In some operating systems and with a specific configuration, an IPv6 socket can listen for both IPv4 and IPv6 connections, IF the configuration allows so. The disadvantage is that the application sees that IPv4 connection as if it was initiated from the IPv6 address prefix ::ffff:0:0:/96 where client's IPv4 address is mapped in the last 32 bits of that prefix.

An alternative to using just an IPv6 socket to handle both protocol connections is to use two sockets, based on current system's configuration, and multiplex connection processing.

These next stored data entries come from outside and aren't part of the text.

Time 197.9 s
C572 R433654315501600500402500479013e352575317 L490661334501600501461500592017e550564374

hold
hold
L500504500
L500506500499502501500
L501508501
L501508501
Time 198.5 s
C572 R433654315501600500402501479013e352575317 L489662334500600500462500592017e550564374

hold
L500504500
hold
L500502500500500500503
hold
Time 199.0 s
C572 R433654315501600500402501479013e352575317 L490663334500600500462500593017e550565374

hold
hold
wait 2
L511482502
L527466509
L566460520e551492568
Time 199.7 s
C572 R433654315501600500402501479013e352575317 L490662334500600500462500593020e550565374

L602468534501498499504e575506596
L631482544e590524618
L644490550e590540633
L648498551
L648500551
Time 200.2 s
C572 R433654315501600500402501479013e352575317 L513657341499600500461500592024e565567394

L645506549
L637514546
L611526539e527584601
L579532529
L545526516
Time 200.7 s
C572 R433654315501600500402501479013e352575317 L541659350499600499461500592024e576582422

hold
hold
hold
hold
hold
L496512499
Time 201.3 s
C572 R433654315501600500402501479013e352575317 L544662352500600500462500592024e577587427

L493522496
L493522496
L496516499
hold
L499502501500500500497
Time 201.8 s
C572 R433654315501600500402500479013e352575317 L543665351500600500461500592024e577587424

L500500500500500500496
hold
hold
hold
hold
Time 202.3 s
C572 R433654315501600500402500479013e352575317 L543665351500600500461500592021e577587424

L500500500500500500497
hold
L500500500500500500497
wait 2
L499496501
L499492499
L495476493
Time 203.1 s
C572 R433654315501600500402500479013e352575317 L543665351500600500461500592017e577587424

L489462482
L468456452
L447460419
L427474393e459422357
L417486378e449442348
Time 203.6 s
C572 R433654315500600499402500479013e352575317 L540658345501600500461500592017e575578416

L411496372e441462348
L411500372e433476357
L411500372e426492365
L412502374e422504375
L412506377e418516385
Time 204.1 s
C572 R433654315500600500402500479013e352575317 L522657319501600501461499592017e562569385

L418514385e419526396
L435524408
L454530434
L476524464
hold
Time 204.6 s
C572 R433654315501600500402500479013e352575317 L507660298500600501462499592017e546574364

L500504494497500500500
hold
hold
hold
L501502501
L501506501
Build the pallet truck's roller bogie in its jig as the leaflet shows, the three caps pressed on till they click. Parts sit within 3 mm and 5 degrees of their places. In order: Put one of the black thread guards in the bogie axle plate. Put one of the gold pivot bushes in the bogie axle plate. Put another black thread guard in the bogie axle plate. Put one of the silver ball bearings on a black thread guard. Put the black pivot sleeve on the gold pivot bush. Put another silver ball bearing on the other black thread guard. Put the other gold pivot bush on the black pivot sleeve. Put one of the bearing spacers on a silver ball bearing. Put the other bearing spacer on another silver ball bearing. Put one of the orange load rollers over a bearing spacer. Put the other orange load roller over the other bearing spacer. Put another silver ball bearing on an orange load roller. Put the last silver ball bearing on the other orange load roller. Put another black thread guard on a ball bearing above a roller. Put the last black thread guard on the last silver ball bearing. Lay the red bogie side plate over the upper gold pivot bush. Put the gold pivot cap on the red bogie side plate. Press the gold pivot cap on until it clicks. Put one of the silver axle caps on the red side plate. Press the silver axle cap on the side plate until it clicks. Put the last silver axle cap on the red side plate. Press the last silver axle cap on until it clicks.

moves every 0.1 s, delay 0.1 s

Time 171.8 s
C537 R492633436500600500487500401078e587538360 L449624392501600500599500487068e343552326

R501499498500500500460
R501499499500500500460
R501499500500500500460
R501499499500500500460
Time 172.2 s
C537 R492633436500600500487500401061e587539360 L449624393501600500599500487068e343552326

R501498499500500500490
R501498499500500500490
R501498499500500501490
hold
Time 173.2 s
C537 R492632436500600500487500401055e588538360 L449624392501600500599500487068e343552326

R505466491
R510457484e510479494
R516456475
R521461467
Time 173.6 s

As for this specific problem, the workaround provided in my original post would help for the case where an IPv6 address would be provided (e.g. ::, ::1, 2001:db8:dead::beef). Only in the case of binding to :: together with the OS-specific configuration (as mentioned above) would the server accept IPv4 connections on that socket too.

For hostnames resolving to address families of both protocols, the workaround wouldn't help at all.

This is definitely something to be fixed in the code of TCPSocket, as both client_python and WSGIServer just pass the address down the stack. But it isn't.

@brian-brazil: there is no light at the end of the tunnel to have this fixed in TCPSocket any time soon. Considering all of the above, including your statement that there is currently no IPv4/IPv6 specific code, would you be willing to make any change to the repo to at least enable listening on ::?

Thank you.

It is the correct issue.

I'm a bit confused then here. What exactly was fixed in cPython 3.8?

http.server was fixed to allow binds on IPv6 addresses, e.g. ::.
TCPSocket is still broken.

# python3 -V
Python 3.7.3
# python3 -m http.server --bind ::
Traceback (most recent call last):
  File "/usr/lib/python3.7/runpy.py", line 193, in _run_module_as_main
    "__main__", mod_spec)
  File "/usr/lib/python3.7/runpy.py", line 85, in _run_code
    exec(code, run_globals)
  File "/usr/lib/python3.7/http/server.py", line 1262, in <module>
    test(HandlerClass=handler_class, port=args.port, bind=args.bind)
  File "/usr/lib/python3.7/http/server.py", line 1230, in test
    with ServerClass(server_address, HandlerClass) as httpd:
  File "/usr/lib/python3.7/socketserver.py", line 452, in __init__
    self.server_bind()
  File "/usr/lib/python3.7/http/server.py", line 137, in server_bind
    socketserver.TCPServer.server_bind(self)
  File "/usr/lib/python3.7/socketserver.py", line 466, in server_bind
    self.socket.bind(self.server_address)
socket.gaierror: [Errno -9] Address family for hostname not supported
# python3.8 -V
Python 3.8.5
# python3.8 -m http.server --bind ::
Serving HTTP on :: port 8000 (http://[::]:8000/) ...
^C
Keyboard interrupt received, exiting.

Do you have a link to how they fixed it? I'd rather not reinvent the wheel.

Well. Yes, I have a link, but you will probably not like the patch. (It has the same disadvantages as the workaround proposed in this bug report.)

https://bugs.python.org/file39390/ipv6.patch
https://bugs.python.org/issue24209
https://docs.python.org/3.8/library/http.server.html
https://stackoverflow.com/questions/25817848/python-3-does-http-server-support-ipv6

As far as I see, we could also add an extra parameter to explicitely allow binding on IPv6.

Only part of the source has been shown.